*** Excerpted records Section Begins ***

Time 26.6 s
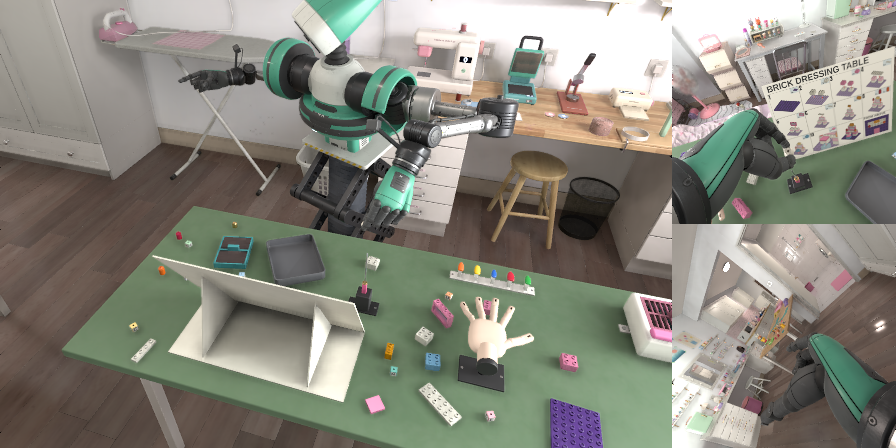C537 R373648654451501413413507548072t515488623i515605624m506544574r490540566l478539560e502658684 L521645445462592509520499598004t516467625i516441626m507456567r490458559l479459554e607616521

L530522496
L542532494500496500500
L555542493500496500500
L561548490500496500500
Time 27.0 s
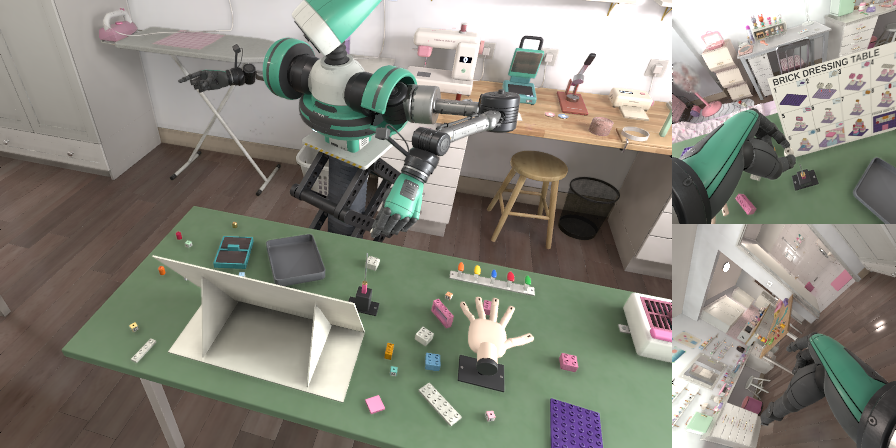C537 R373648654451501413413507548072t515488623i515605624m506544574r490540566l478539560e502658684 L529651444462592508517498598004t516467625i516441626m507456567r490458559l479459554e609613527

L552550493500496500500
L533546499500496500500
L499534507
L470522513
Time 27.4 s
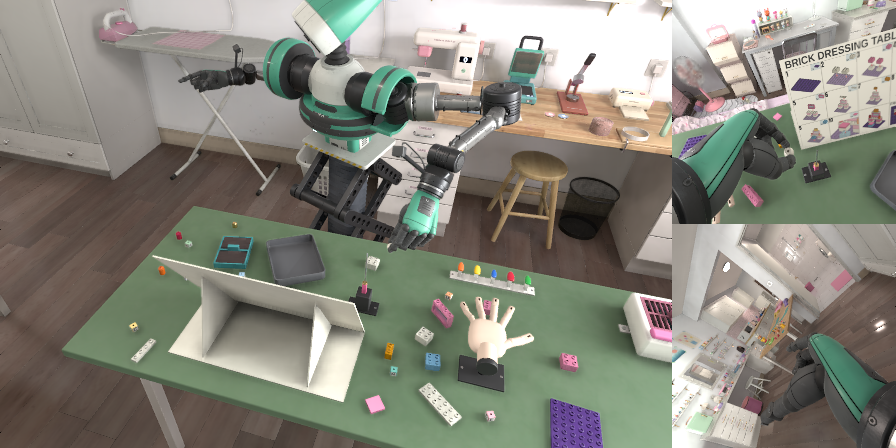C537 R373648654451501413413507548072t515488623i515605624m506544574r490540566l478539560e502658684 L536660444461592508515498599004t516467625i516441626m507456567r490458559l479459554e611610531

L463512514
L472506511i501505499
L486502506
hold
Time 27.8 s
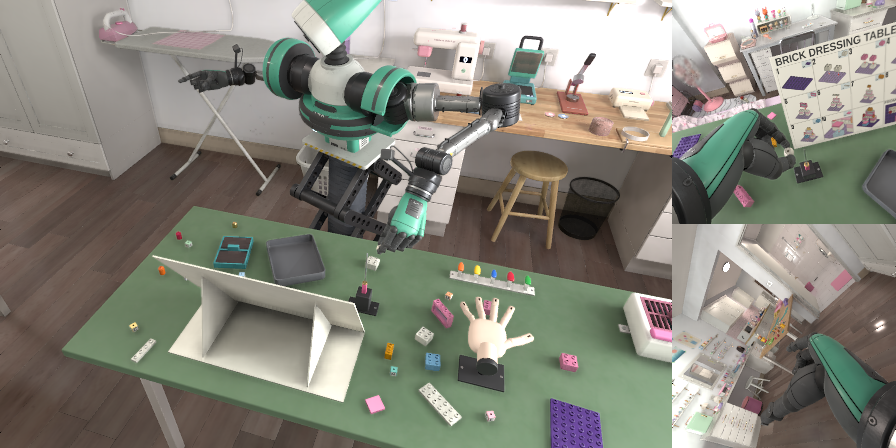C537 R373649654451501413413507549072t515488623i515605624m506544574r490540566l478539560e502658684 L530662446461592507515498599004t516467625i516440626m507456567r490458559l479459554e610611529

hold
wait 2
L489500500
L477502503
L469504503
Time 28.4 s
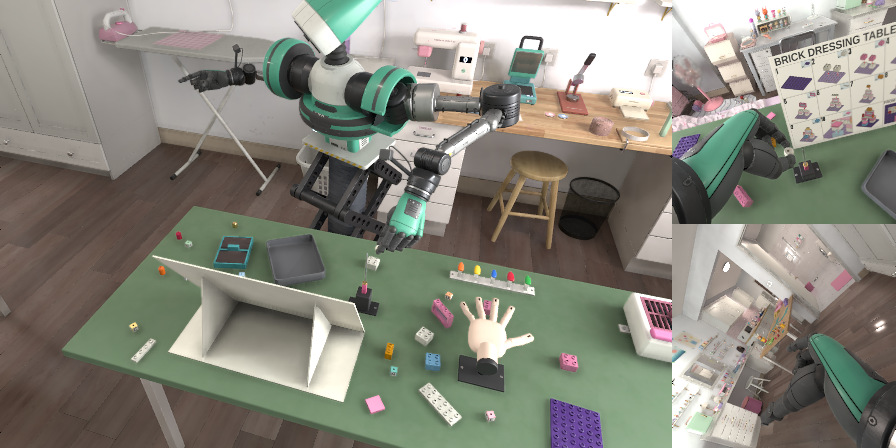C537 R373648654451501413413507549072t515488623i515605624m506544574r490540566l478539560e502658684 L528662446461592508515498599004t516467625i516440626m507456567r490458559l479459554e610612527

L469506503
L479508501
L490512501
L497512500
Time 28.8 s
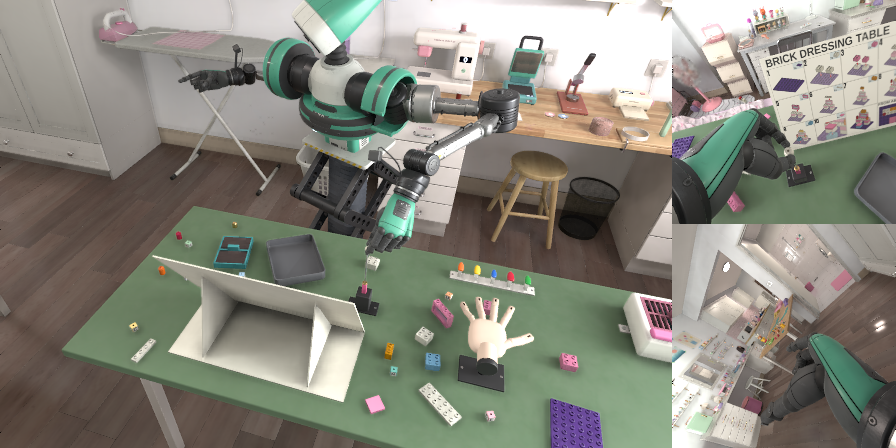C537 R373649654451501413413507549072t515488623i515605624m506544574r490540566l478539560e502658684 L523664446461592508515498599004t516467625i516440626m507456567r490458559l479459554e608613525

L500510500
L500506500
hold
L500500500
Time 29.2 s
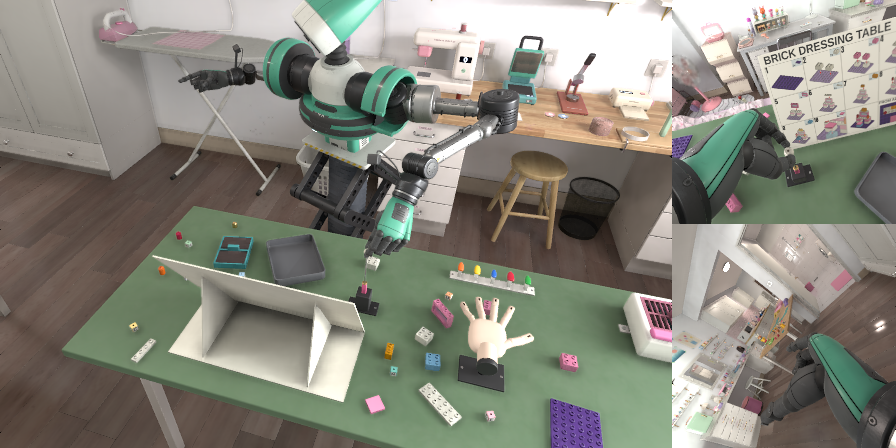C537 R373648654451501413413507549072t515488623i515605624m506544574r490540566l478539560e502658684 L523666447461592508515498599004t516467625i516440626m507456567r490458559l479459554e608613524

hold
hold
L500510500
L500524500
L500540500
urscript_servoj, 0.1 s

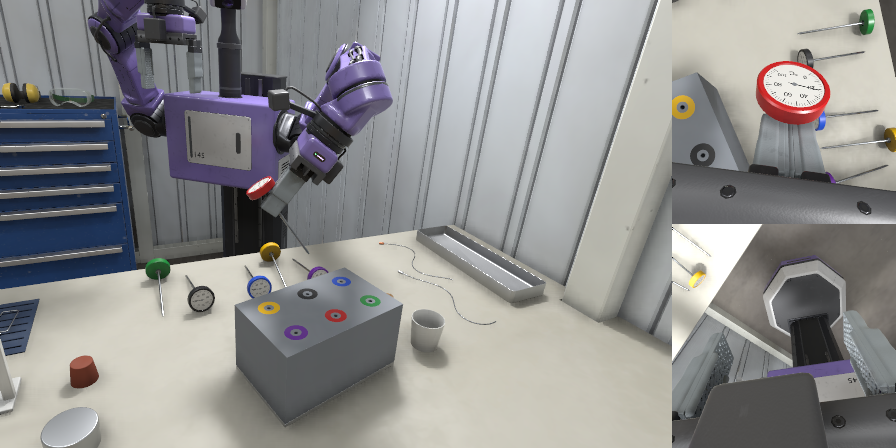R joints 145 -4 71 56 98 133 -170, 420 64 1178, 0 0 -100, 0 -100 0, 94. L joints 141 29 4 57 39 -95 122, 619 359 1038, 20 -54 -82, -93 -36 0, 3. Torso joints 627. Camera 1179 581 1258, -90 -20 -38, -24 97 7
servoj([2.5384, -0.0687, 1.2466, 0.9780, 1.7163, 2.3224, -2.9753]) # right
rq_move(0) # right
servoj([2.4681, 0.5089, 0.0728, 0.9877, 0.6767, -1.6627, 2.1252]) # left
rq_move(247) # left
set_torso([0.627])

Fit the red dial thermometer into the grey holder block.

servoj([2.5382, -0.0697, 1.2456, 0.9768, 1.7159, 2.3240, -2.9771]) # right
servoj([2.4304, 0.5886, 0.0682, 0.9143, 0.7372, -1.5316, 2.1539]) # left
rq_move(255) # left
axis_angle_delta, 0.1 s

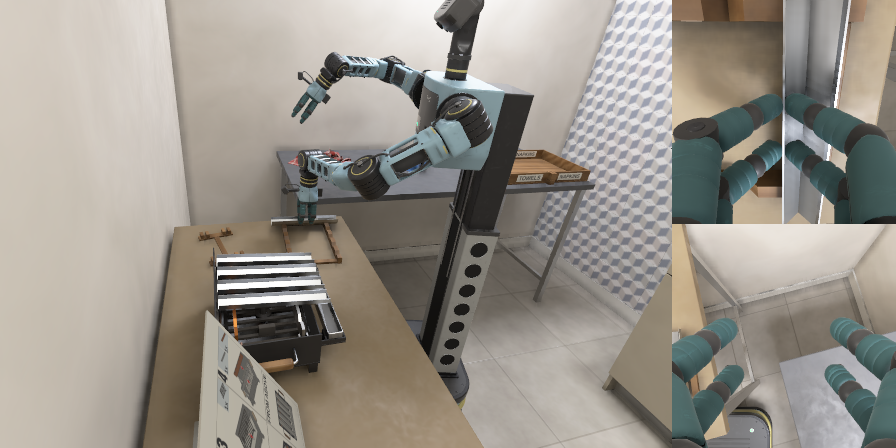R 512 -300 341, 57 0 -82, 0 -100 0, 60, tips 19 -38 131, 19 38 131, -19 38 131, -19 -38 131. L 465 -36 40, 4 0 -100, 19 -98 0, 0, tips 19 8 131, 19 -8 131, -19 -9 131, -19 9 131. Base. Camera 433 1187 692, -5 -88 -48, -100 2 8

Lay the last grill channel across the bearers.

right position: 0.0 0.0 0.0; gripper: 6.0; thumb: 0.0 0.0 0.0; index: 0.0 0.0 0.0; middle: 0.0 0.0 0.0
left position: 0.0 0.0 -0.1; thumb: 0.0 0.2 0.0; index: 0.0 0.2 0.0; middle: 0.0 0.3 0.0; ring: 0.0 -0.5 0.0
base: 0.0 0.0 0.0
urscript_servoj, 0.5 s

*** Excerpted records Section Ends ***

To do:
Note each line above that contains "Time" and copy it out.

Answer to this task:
Time 26.6 s
Time 27.0 s
Time 27.4 s
Time 27.8 s
Time 28.4 s
Time 28.8 s
Time 29.2 s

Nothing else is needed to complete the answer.